More than 1200 settlers entered Al-Aqsa in March: NGO

A total of about 1250 Jewish settlers forced their way into the Al-Aqsa Mosque compound in Al-Quds over the course of last month, according to a report by a Palestinian NGO.

A total of about 1250 Jewish settlers forced their way into the Al-Aqsa Mosque compound in Al-Quds over the course of last month, according to a report by a Palestinian NGO.

RAMALLAH – A total of about 1250 Jewish settlers forced their way into the Al-Aqsa Mosque compound in Al-Quds (occupied East Jerusalem) over the course of last month, according to a report by a Palestinian NGO.

Many of those who forced their way into the holy site – usually backed by Israeli police – performed Jewish rituals in the Al-Aqsa courtyards, triggering clashes with Palestinian guards and Muslim students, the report, issued by the ‪Wadi Hilweh Information Center, which documents Israeli violations in the holy city, stated.

Among those who made controversial visits to the site last month were Israeli Housing Minister Uri Ariel, Knesset Member Moshe Feiglin and extremist Jewish rabbi Yehuda Glick, the statement noted.

Also in March, Israeli occupation forces detained 120 Palestinian residents of Al-Quds, including 120 minors, and banned another 20 from the city for various periods, according to the NGO.

In recent months, groups of extremist Jewish settlers, often accompanied by Israeli security forces, have repeatedly entered the Al-Aqsa Mosque complex.

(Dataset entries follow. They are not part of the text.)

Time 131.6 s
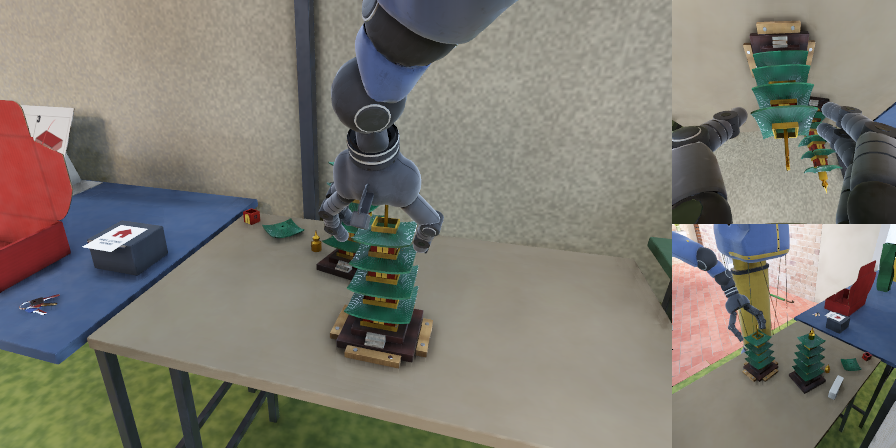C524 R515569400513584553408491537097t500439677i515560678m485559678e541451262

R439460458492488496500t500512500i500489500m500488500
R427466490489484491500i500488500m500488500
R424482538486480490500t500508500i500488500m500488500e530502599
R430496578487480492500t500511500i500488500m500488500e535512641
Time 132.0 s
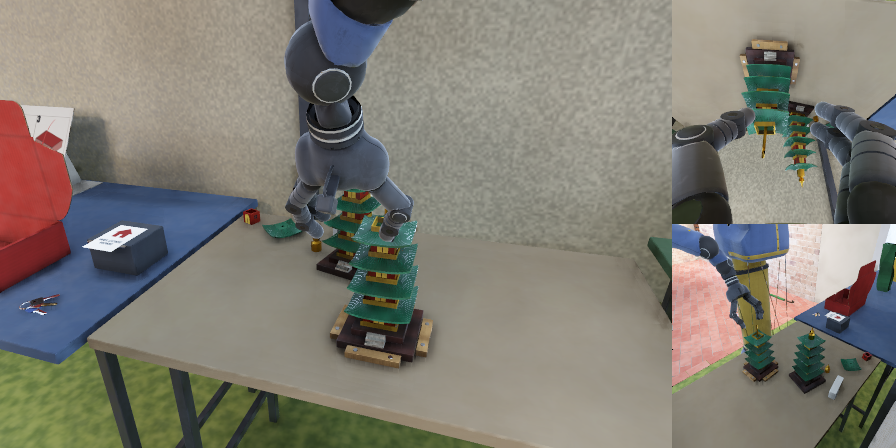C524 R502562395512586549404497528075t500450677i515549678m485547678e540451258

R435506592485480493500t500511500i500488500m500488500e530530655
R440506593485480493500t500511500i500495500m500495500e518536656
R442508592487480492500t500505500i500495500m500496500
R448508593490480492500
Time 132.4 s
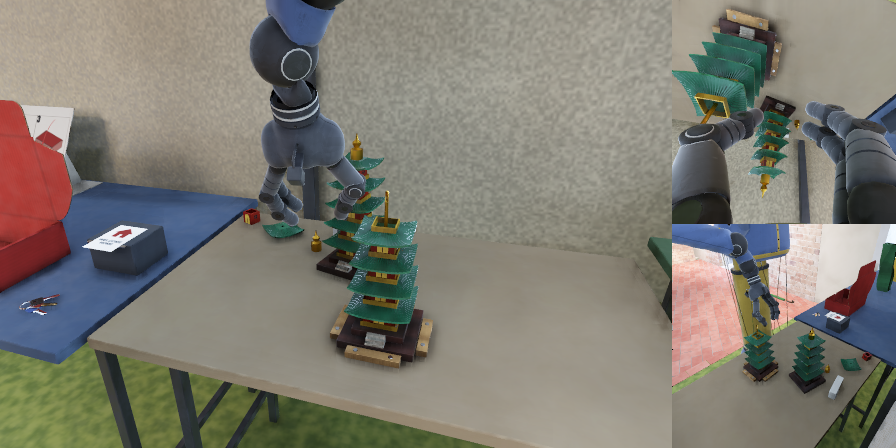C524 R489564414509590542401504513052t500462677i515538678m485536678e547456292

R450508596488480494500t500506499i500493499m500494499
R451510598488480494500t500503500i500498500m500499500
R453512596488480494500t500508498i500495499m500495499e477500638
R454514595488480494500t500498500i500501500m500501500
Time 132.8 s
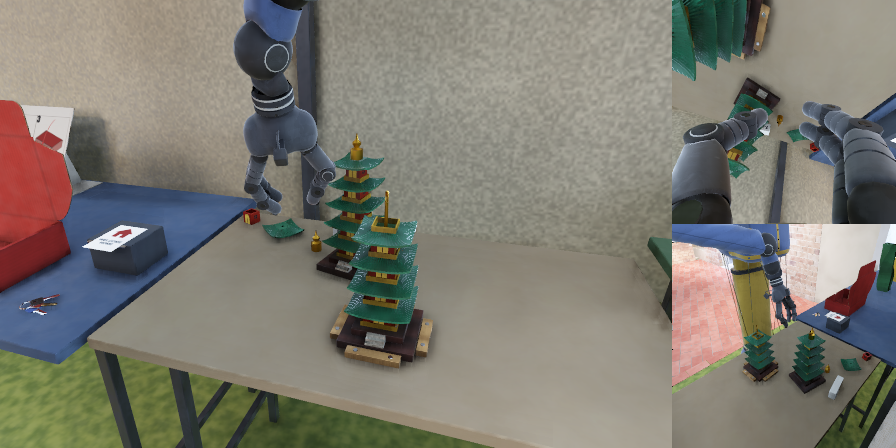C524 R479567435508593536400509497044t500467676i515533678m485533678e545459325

The frequent violations anger Palestinian Muslims and occasionally lead to violent confrontations.

For Muslims, Al-Aqsa represents the world's third holiest site.

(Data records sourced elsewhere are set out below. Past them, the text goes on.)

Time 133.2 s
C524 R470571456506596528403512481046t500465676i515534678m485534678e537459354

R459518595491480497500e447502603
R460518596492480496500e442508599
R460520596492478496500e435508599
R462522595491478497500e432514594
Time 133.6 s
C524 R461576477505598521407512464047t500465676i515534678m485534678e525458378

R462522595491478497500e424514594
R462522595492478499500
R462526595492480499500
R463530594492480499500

Jews refer to the area as the "Temple Mount," claiming it was the site of two prominent Jewish temples in ancient times.

Israel occupied Al-Quds during the 1967 Middle East War. It later annexed the holy city in 1980, claiming it as the capital of the self-proclaimed Jewish state.

Palestinians insist that Al-Quds will be the capital of their future state.